Salgo a fumar un cigarrillo al balcón. Son casi las dos de la mañana. Me asomo y veo que el comercio chino de enfrente está cerrando. Ella está agachada bajando la persiana metálica. Él la observa en la acera. Ella se alza. Lleva un anorak amarillo triste. Con capucha. Él termina de fumar y ella lo agarra del brazo. Hace frío. Comienzan a caminar hacia el norte, la calle es ligeramente cuesta arriba. Andar cansado. Doce, tal vez catorce horas de trabajo. Son treintañeros. Imagino cómo será su casa. Si ahora cenarán una pizza o un bocadillo. Si verán la tele o se amarán. Quizás conversen nostálgicamente sobre su patria. Tienen un hijo, a veces está con ellos en la tienda, que es rectangular, bien nutrida, pequeña, con la leche, las patatas fritas y las cervezas bien a la vista. Surten al barrio a deshora de caprichos o de artículos que la gente se olvida de comprar en el supermercado. A veces bajo con mi hijo a deshora matinal a comprarle una chocolatina, unas golosinas o unos diminutos coches de juguetes muy baratos.

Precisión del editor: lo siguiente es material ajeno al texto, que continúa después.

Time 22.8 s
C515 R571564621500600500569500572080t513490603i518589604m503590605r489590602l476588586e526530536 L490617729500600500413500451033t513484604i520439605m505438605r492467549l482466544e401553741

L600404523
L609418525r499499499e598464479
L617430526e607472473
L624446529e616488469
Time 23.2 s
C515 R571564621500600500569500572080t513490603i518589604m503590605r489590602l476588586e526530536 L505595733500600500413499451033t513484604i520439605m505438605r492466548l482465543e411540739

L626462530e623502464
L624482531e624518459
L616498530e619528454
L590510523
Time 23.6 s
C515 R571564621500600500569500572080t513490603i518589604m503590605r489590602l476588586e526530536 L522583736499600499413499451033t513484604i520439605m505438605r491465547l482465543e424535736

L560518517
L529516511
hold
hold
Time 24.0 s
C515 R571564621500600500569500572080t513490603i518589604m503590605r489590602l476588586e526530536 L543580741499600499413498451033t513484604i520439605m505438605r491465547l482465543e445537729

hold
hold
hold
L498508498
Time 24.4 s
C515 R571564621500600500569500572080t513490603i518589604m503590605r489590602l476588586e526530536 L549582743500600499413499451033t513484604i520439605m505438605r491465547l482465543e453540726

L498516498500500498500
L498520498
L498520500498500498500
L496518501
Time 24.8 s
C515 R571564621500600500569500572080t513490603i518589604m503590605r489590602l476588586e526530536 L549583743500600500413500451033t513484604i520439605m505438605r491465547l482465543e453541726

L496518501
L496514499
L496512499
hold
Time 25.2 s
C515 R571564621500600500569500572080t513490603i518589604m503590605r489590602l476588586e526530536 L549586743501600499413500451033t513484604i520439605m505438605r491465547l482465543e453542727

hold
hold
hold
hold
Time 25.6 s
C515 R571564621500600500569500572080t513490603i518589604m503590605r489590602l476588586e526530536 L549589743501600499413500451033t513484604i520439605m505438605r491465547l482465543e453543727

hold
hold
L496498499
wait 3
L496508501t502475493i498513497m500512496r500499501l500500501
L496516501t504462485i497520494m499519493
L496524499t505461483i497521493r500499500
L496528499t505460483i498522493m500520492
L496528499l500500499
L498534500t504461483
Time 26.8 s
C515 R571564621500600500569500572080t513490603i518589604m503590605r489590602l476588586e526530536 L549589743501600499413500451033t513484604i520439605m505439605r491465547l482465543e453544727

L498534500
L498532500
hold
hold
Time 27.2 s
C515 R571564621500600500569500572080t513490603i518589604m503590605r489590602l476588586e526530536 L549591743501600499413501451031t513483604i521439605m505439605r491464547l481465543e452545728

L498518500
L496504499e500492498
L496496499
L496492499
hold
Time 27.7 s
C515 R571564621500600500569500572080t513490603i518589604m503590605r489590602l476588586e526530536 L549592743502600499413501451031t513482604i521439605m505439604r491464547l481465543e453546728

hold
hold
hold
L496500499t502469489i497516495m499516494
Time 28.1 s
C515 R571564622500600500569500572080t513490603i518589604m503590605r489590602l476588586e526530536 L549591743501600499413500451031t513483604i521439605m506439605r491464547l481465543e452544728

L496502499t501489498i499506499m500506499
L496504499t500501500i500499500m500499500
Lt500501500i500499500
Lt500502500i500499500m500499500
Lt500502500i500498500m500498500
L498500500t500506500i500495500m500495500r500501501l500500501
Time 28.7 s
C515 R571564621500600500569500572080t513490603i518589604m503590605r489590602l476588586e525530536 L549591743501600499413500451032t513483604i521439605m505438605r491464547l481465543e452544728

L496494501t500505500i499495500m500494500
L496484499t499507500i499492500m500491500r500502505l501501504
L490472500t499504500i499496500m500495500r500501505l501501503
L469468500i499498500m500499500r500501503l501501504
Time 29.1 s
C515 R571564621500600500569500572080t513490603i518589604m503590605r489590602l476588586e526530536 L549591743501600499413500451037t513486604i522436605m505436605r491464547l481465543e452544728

Son delgados y amables, monosilábicos. Con un punto elegante. Ella luce gracioso flequillo. No sé si dominan bien o no el español. A veces, sobre todo él, está enfrascado viendo una película, supongo que es una película, en el móvil. En chino. Supongo que es en chino. Tal vez su hijo esté en el mismo colegio que el mío. Aún atisbo su rastro aunque ya casi no los veo. La calle es larga. Tal vez el camino hasta su morada también lo sea y ella se haya puesto la capucha del anorak amarillo triste. Le protegerá de la humedad, que cae anunciando lluvia. Cuando dentro de cinco o seis horas me levante y miré por el balcón, su tienda ya estará abierta. Presta a expender un batido, un refresco, un bollo, pan de molde, pilas, queso o una funda para el móvil. Puede que lo encuentre a él fumando en la puerta, a ella dentro vendiendo una litrona o un paquete de cien gramos de jamón york. No tienen empleados. No sé si tienen más familia. Abren los domingos. Abren los festivos. Salvan la fiesta del que de noche repara en que no compró suficiente ginebra, sacan del apuro al noctívago comedor de aceitunas, tal vez a un poeta errante ajeno al reloj y a los horarios que necesita folios. No tienen aspirinas.

Es probable que los vuelva a ver esta noche. Quizá baje esta vez él la persiana metálica mientras ella mire. Puede que haga más frío. Es un anorak como de otras latitudes. Aquí pronto será primavera.